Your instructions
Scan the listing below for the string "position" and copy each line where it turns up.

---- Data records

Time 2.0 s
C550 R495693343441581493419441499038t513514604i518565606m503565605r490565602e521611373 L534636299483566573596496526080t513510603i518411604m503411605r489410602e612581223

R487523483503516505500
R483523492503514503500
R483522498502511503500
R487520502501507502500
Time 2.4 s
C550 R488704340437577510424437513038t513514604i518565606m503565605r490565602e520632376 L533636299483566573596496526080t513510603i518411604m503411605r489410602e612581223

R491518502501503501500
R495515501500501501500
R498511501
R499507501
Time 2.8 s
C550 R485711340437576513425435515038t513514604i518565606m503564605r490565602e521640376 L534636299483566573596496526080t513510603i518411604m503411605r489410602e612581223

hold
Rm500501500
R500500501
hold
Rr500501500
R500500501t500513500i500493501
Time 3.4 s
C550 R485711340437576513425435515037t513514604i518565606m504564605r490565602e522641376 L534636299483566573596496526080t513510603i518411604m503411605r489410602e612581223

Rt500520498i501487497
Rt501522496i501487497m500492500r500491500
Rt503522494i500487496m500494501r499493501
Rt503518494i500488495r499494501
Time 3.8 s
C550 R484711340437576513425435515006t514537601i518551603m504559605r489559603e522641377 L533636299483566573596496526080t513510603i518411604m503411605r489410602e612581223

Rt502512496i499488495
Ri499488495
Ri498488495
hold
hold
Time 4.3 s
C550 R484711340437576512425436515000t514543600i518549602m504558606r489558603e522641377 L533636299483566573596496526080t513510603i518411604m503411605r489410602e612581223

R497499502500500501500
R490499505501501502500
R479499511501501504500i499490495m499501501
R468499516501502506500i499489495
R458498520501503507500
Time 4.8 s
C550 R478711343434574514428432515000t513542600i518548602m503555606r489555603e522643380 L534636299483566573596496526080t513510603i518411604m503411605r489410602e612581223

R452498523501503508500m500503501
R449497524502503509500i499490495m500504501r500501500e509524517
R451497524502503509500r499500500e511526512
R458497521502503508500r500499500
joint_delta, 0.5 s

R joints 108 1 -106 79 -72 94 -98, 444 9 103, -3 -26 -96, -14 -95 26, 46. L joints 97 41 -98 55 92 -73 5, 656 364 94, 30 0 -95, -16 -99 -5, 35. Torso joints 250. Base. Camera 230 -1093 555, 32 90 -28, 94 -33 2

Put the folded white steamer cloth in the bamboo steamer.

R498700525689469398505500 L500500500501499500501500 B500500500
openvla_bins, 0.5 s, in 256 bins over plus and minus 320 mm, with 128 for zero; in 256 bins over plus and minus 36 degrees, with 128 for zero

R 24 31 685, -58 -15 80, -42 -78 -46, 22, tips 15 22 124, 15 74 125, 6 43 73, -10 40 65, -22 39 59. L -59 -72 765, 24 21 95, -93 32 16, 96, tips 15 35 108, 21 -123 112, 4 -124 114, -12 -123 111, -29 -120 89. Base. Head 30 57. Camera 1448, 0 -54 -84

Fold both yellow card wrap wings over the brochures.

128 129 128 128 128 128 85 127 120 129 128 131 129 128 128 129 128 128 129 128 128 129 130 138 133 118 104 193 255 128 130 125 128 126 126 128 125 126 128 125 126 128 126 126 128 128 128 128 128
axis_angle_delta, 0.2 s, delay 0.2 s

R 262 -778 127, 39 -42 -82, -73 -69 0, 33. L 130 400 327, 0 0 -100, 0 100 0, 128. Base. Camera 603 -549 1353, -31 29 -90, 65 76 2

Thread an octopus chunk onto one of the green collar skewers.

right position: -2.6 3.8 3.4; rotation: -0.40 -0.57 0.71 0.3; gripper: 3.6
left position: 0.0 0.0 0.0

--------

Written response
right position: -2.6 3.8 3.4; rotation: -0.40 -0.57 0.71 0.3; gripper: 3.6
left position: 0.0 0.0 0.0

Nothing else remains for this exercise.